Au paragraphe 776(2) de l'ouvrage Jurisprudence parlementaire de Beauchesne, à la page 221, concernant le consentement, on lit ceci : Son défaut rend nulles et non avenues les délibérations antérieures en vue de l'adoption du projet de loi. Si ce projet de loi était adopté sans avoir obtenu le consentement royal, il ne fait aucun doute qu'une motion semblable à celle présentée pour bien des projets de loi qui ont été adoptés sans l'avoir obtenu serait présentée. Je demande donc au Président du Sénat de rendre une décision en s'inspirant de celle rendue par le Président Lamoureux, à savoir : [...] il lui appartient de déterminer si un projet de loi lèse les prérogatives de Sa Majesté et de s'assurer que la bonne procédure est suivie [...]

 

Votre Honneur, je vous demande donc de décider si ce projet de loi relève de la prérogative royale et, dans l'affirmative, si la bonne procédure est suivie.

 

Je remercie, encore une fois, madame le sénateur Tardif des efforts qu'elle a déployés.
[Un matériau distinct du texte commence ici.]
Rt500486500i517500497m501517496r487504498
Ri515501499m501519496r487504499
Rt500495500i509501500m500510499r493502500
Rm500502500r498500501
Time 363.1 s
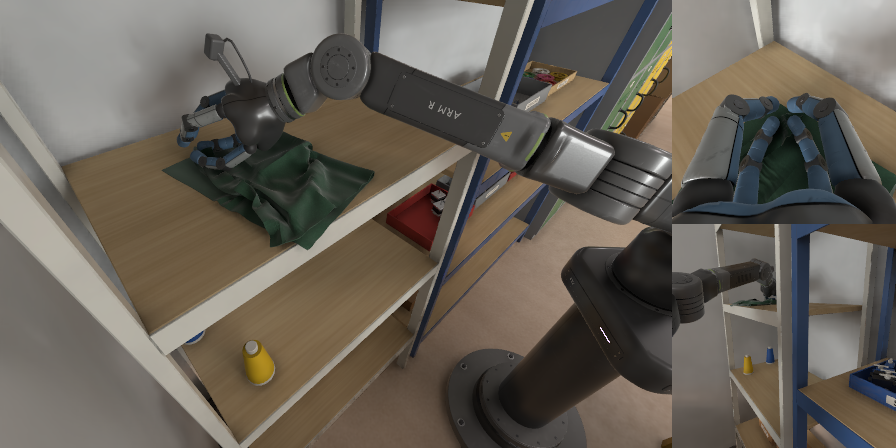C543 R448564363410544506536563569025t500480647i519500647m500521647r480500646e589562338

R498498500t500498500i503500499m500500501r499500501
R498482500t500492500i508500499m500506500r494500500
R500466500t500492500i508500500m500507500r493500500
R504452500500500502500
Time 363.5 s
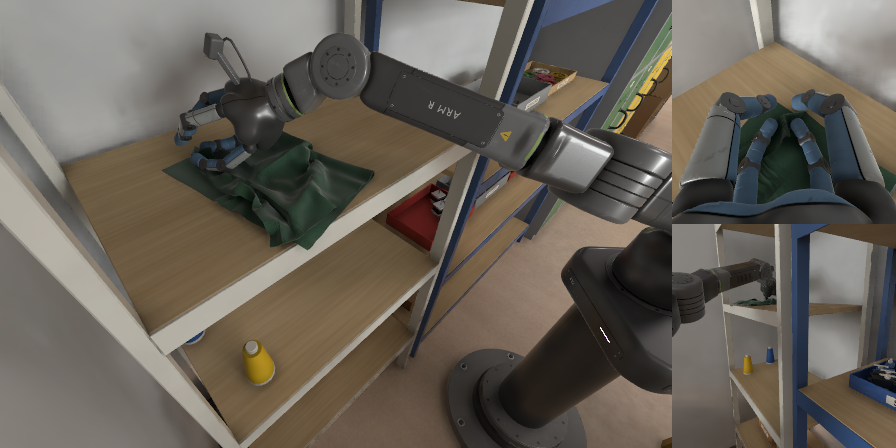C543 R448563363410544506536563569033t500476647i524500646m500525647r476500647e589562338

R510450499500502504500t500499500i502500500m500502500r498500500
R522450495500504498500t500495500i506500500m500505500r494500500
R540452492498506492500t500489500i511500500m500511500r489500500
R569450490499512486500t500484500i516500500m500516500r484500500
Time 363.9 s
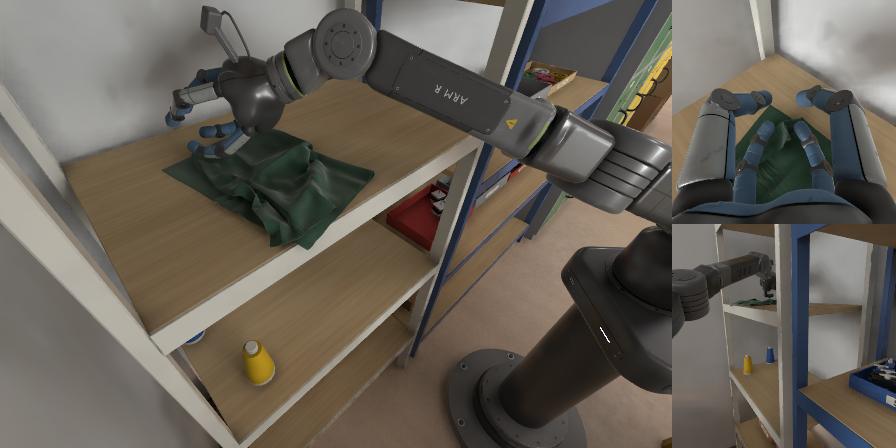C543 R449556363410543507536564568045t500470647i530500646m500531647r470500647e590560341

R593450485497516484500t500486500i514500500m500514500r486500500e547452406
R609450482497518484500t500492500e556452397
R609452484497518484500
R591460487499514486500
Je sais que le temps file. Je remercie les sénateurs de m'avoir écoutée et de leur attention. Vous comprendrez qu'il a fallu des centaines d'années pour établir ces règles et pratiques, et qu'elles existent pour de bonnes raisons. Elles sont substantielles et jouent un rôle important dans tous nos processus. C'est la prérogative royale — la lex prerogativa — qui est en cause dans ce projet de loi concernant la nomination de juges, rien d'autre, et un tel projet de loi doit obtenir la sanction royale. De plus, c'est notre droit et notre privilège d'être informés, par la marraine du projet de loi, de son intention d'obtenir le consentement royal. Je vous remercie, honorables sénateurs.